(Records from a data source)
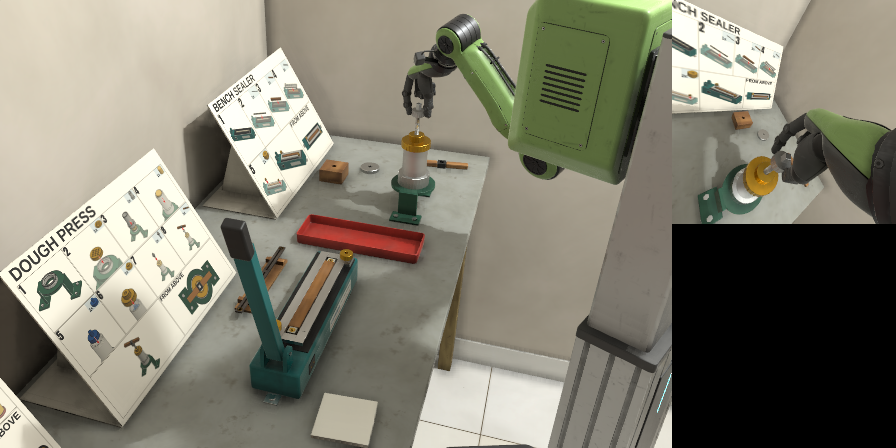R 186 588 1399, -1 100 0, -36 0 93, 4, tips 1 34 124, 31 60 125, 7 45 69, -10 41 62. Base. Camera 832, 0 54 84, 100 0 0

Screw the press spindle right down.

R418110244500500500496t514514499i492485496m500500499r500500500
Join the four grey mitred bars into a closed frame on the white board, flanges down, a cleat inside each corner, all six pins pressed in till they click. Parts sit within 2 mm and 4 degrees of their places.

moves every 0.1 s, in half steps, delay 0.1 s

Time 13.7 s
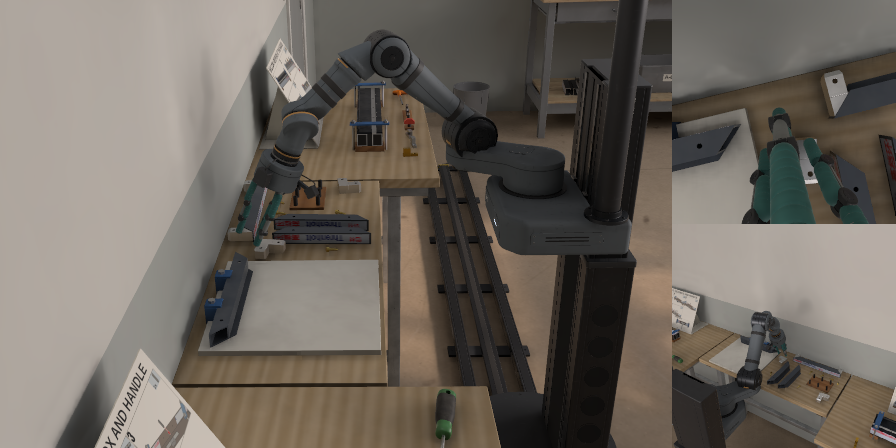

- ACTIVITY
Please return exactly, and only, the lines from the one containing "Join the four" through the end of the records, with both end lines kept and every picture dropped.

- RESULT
Join the four grey mitred bars into a closed frame on the white board, flanges down, a cleat inside each corner, all six pins pressed in till they click. Parts sit within 2 mm and 4 degrees of their places.

moves every 0.1 s, in half steps, delay 0.1 s

Time 13.7 s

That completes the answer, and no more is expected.